Final answer:
Using the vertical component of the football's initial velocity and the acceleration due to gravity, the time of flight can be calculated to be about 2.36 seconds, which is the time it takes for the football to hit the ground.
Step-by-step explanation:
The question is asking how long it takes for a football, kicked at an initial speed of 18.0 m/s at a 40.0-degree angle, to hit the ground. To solve this problem, we only need to consider the vertical motion since the football returns to the ground level, where it was kicked. The time of flight can be found using the kinematic equations for projectile motion.

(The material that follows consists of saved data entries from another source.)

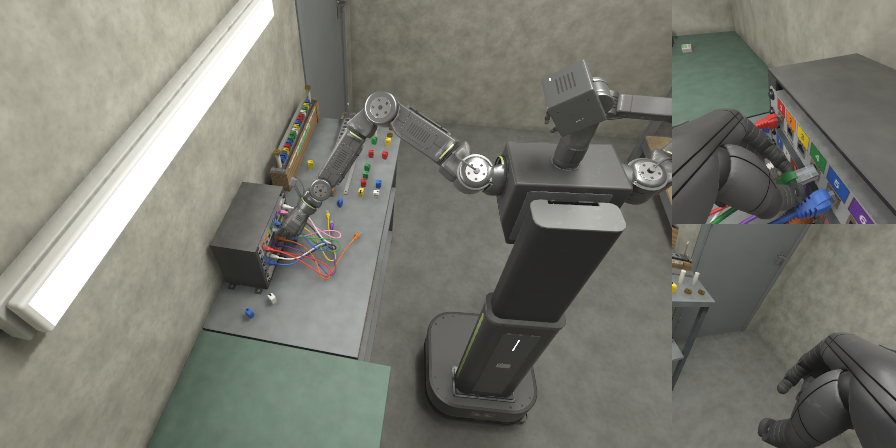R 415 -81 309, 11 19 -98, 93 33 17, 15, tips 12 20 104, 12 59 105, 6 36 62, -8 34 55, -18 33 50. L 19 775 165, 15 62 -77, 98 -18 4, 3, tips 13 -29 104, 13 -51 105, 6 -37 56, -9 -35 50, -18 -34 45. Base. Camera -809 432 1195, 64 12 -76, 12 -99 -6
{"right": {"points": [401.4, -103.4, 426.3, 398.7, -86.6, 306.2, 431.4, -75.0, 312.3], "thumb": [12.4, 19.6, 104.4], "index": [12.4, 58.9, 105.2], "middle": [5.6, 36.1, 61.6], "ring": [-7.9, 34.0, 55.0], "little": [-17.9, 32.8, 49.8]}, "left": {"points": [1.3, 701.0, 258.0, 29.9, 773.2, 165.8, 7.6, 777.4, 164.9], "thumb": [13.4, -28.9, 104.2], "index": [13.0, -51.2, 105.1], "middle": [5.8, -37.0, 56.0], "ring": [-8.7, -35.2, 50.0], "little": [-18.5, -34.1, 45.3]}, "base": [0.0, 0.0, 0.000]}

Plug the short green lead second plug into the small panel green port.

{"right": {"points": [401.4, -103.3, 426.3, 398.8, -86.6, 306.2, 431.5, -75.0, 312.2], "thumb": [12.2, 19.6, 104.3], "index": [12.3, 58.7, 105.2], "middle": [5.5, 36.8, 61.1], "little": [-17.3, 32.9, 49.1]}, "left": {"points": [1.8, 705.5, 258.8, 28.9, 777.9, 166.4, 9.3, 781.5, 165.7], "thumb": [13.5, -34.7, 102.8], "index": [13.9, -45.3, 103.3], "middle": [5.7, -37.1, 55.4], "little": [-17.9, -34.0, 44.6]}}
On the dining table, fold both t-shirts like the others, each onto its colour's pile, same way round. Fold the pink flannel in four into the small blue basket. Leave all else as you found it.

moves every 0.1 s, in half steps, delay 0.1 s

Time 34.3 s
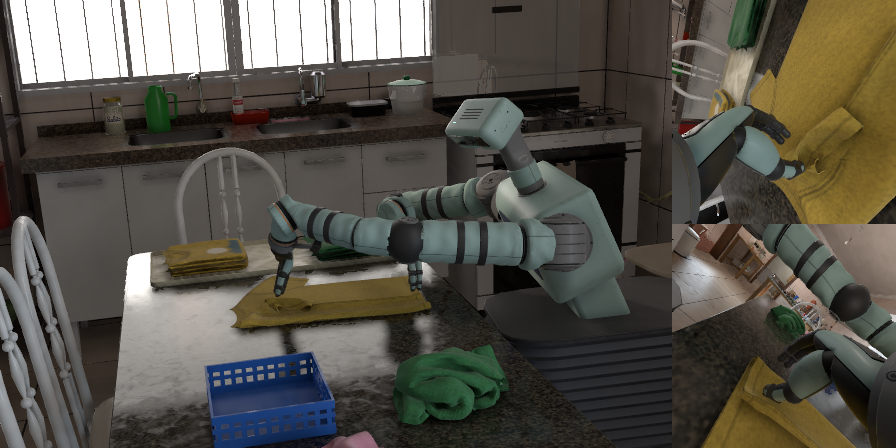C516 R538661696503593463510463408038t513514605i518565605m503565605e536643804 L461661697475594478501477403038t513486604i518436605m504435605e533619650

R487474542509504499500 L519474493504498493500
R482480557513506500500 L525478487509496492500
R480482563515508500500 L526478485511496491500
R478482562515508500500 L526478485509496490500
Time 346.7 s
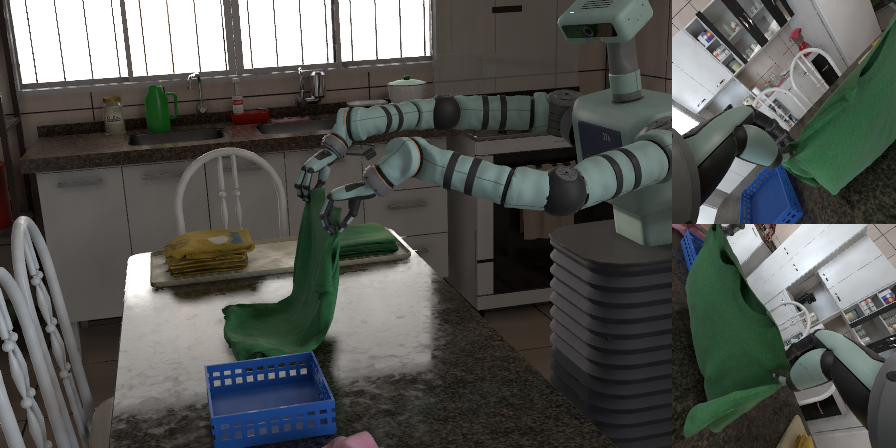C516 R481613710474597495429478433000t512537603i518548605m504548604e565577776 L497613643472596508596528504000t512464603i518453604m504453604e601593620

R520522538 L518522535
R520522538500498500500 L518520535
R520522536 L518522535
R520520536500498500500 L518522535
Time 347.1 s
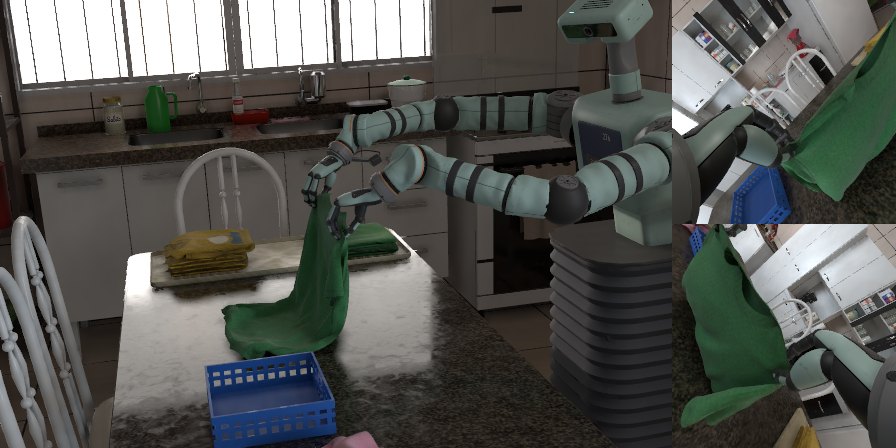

First, we calculate the vertical component of the initial velocity using sin(θ) where θ is the angle of projection. Since the angle is 40 degrees, we have:
Vertical component = 18.0 m/s * sin(40°) ≈ 11.55 m/s
Using the kinematic equation v = u + at (where v is the final velocity, u is the initial velocity, a is the acceleration, and t is time) and knowing that at the peak of the trajectory the velocity will be 0 m/s, we can calculate the time to reach the peak:
0 = 11.55 m/s + (-9.81 m/s2) * t
t ≈ 1.18 s
Since the time to go up is the same as the time to come down, the total time of flight is:
Total time = 2 * 1.18 s ≈ 2.36 s
Therefore, the football will hit the ground approximately 2.36 seconds after being kicked.